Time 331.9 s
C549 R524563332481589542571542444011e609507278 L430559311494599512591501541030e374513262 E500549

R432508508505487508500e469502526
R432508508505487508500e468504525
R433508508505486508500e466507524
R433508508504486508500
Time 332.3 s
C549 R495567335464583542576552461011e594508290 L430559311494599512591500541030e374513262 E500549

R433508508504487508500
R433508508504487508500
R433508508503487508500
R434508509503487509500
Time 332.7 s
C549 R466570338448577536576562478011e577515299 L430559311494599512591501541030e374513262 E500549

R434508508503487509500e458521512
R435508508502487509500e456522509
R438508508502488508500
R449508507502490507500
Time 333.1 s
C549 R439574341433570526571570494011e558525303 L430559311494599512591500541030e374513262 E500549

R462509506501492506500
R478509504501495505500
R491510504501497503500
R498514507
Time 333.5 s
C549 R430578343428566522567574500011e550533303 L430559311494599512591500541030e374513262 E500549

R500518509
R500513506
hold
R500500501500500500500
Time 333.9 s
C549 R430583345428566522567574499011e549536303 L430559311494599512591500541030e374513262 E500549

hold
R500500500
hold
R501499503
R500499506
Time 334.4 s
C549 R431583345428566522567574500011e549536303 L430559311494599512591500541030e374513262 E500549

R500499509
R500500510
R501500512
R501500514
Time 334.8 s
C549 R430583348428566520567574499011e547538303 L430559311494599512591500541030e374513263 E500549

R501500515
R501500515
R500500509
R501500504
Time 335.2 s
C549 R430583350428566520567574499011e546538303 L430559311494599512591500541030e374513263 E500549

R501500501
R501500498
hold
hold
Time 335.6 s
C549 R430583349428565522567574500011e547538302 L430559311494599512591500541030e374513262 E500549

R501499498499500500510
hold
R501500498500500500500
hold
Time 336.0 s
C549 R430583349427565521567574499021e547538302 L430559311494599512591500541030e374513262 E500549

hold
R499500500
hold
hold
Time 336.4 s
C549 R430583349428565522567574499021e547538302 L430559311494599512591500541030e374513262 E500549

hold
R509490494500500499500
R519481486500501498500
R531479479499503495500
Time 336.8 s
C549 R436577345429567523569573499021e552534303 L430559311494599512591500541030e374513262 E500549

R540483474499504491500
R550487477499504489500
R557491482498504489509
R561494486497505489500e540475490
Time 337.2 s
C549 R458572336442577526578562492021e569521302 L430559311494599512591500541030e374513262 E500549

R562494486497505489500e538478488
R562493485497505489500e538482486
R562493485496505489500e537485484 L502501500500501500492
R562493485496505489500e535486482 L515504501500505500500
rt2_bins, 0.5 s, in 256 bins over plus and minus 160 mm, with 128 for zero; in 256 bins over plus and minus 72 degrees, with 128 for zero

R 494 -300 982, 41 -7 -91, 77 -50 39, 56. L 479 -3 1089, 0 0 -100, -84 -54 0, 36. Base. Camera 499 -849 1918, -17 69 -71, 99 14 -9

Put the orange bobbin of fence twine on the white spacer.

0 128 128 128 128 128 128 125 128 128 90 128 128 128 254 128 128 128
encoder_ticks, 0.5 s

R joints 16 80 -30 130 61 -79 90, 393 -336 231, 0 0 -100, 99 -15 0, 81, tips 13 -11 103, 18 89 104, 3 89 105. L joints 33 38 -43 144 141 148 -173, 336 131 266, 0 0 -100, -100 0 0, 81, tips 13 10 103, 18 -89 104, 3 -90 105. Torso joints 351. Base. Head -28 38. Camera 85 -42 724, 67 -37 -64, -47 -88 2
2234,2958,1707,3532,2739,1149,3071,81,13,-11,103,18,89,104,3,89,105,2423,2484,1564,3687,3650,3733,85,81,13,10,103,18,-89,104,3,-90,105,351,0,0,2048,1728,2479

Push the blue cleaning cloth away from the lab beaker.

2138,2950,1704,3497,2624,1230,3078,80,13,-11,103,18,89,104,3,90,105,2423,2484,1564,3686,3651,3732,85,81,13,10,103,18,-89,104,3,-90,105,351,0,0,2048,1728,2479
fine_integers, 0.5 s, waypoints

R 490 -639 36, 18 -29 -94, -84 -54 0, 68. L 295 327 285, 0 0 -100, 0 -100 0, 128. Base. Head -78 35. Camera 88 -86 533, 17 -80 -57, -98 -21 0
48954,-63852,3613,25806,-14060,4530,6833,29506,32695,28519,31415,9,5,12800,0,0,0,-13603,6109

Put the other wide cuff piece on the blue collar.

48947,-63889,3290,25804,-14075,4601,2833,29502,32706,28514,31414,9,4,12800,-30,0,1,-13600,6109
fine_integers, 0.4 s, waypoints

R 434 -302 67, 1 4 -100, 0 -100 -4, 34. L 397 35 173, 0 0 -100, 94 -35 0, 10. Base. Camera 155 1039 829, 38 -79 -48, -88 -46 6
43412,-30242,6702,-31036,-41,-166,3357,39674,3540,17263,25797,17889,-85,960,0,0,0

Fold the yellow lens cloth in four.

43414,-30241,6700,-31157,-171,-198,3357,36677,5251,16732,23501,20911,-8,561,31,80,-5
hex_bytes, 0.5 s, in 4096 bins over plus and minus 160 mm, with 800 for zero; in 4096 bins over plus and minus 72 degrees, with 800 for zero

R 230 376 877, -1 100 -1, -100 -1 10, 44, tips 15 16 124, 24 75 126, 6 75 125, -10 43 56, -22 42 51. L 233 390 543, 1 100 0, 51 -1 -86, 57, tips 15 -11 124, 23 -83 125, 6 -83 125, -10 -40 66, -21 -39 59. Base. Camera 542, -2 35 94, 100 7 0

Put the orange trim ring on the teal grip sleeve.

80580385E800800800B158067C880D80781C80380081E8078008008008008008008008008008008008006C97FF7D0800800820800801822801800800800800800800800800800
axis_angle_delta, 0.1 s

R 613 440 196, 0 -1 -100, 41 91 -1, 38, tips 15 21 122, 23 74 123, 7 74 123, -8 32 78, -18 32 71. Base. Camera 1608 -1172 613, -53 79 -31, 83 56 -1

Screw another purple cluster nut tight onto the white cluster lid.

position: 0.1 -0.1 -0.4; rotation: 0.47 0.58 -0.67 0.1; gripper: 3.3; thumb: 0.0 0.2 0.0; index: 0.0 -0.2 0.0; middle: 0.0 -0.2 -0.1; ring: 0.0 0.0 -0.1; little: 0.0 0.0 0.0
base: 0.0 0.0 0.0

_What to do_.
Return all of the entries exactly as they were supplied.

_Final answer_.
Time 331.9 s
C549 R524563332481589542571542444011e609507278 L430559311494599512591501541030e374513262 E500549

R432508508505487508500e469502526
R432508508505487508500e468504525
R433508508505486508500e466507524
R433508508504486508500
Time 332.3 s
C549 R495567335464583542576552461011e594508290 L430559311494599512591500541030e374513262 E500549

R433508508504487508500
R433508508504487508500
R433508508503487508500
R434508509503487509500
Time 332.7 s
C549 R466570338448577536576562478011e577515299 L430559311494599512591501541030e374513262 E500549

R434508508503487509500e458521512
R435508508502487509500e456522509
R438508508502488508500
R449508507502490507500
Time 333.1 s
C549 R439574341433570526571570494011e558525303 L430559311494599512591500541030e374513262 E500549

R462509506501492506500
R478509504501495505500
R491510504501497503500
R498514507
Time 333.5 s
C549 R430578343428566522567574500011e550533303 L430559311494599512591500541030e374513262 E500549

R500518509
R500513506
hold
R500500501500500500500
Time 333.9 s
C549 R430583345428566522567574499011e549536303 L430559311494599512591500541030e374513262 E500549

hold
R500500500
hold
R501499503
R500499506
Time 334.4 s
C549 R431583345428566522567574500011e549536303 L430559311494599512591500541030e374513262 E500549

R500499509
R500500510
R501500512
R501500514
Time 334.8 s
C549 R430583348428566520567574499011e547538303 L430559311494599512591500541030e374513263 E500549

R501500515
R501500515
R500500509
R501500504
Time 335.2 s
C549 R430583350428566520567574499011e546538303 L430559311494599512591500541030e374513263 E500549

R501500501
R501500498
hold
hold
Time 335.6 s
C549 R430583349428565522567574500011e547538302 L430559311494599512591500541030e374513262 E500549

R501499498499500500510
hold
R501500498500500500500
hold
Time 336.0 s
C549 R430583349427565521567574499021e547538302 L430559311494599512591500541030e374513262 E500549

hold
R499500500
hold
hold
Time 336.4 s
C549 R430583349428565522567574499021e547538302 L430559311494599512591500541030e374513262 E500549

hold
R509490494500500499500
R519481486500501498500
R531479479499503495500
Time 336.8 s
C549 R436577345429567523569573499021e552534303 L430559311494599512591500541030e374513262 E500549

R540483474499504491500
R550487477499504489500
R557491482498504489509
R561494486497505489500e540475490
Time 337.2 s
C549 R458572336442577526578562492021e569521302 L430559311494599512591500541030e374513262 E500549

R562494486497505489500e538478488
R562493485497505489500e538482486
R562493485496505489500e537485484 L502501500500501500492
R562493485496505489500e535486482 L515504501500505500500
rt2_bins, 0.5 s, in 256 bins over plus and minus 160 mm, with 128 for zero; in 256 bins over plus and minus 72 degrees, with 128 for zero

R 494 -300 982, 41 -7 -91, 77 -50 39, 56. L 479 -3 1089, 0 0 -100, -84 -54 0, 36. Base. Camera 499 -849 1918, -17 69 -71, 99 14 -9

Put the orange bobbin of fence twine on the white spacer.

0 128 128 128 128 128 128 125 128 128 90 128 128 128 254 128 128 128
encoder_ticks, 0.5 s

R joints 16 80 -30 130 61 -79 90, 393 -336 231, 0 0 -100, 99 -15 0, 81, tips 13 -11 103, 18 89 104, 3 89 105. L joints 33 38 -43 144 141 148 -173, 336 131 266, 0 0 -100, -100 0 0, 81, tips 13 10 103, 18 -89 104, 3 -90 105. Torso joints 351. Base. Head -28 38. Camera 85 -42 724, 67 -37 -64, -47 -88 2
2234,2958,1707,3532,2739,1149,3071,81,13,-11,103,18,89,104,3,89,105,2423,2484,1564,3687,3650,3733,85,81,13,10,103,18,-89,104,3,-90,105,351,0,0,2048,1728,2479

Push the blue cleaning cloth away from the lab beaker.

2138,2950,1704,3497,2624,1230,3078,80,13,-11,103,18,89,104,3,90,105,2423,2484,1564,3686,3651,3732,85,81,13,10,103,18,-89,104,3,-90,105,351,0,0,2048,1728,2479
fine_integers, 0.5 s, waypoints

R 490 -639 36, 18 -29 -94, -84 -54 0, 68. L 295 327 285, 0 0 -100, 0 -100 0, 128. Base. Head -78 35. Camera 88 -86 533, 17 -80 -57, -98 -21 0
48954,-63852,3613,25806,-14060,4530,6833,29506,32695,28519,31415,9,5,12800,0,0,0,-13603,6109

Put the other wide cuff piece on the blue collar.

48947,-63889,3290,25804,-14075,4601,2833,29502,32706,28514,31414,9,4,12800,-30,0,1,-13600,6109
fine_integers, 0.4 s, waypoints

R 434 -302 67, 1 4 -100, 0 -100 -4, 34. L 397 35 173, 0 0 -100, 94 -35 0, 10. Base. Camera 155 1039 829, 38 -79 -48, -88 -46 6
43412,-30242,6702,-31036,-41,-166,3357,39674,3540,17263,25797,17889,-85,960,0,0,0

Fold the yellow lens cloth in four.

43414,-30241,6700,-31157,-171,-198,3357,36677,5251,16732,23501,20911,-8,561,31,80,-5
hex_bytes, 0.5 s, in 4096 bins over plus and minus 160 mm, with 800 for zero; in 4096 bins over plus and minus 72 degrees, with 800 for zero

R 230 376 877, -1 100 -1, -100 -1 10, 44, tips 15 16 124, 24 75 126, 6 75 125, -10 43 56, -22 42 51. L 233 390 543, 1 100 0, 51 -1 -86, 57, tips 15 -11 124, 23 -83 125, 6 -83 125, -10 -40 66, -21 -39 59. Base. Camera 542, -2 35 94, 100 7 0

Put the orange trim ring on the teal grip sleeve.

80580385E800800800B158067C880D80781C80380081E8078008008008008008008008008008008008006C97FF7D0800800820800801822801800800800800800800800800800
axis_angle_delta, 0.1 s

R 613 440 196, 0 -1 -100, 41 91 -1, 38, tips 15 21 122, 23 74 123, 7 74 123, -8 32 78, -18 32 71. Base. Camera 1608 -1172 613, -53 79 -31, 83 56 -1

Screw another purple cluster nut tight onto the white cluster lid.

position: 0.1 -0.1 -0.4; rotation: 0.47 0.58 -0.67 0.1; gripper: 3.3; thumb: 0.0 0.2 0.0; index: 0.0 -0.2 0.0; middle: 0.0 -0.2 -0.1; ring: 0.0 0.0 -0.1; little: 0.0 0.0 0.0
base: 0.0 0.0 0.0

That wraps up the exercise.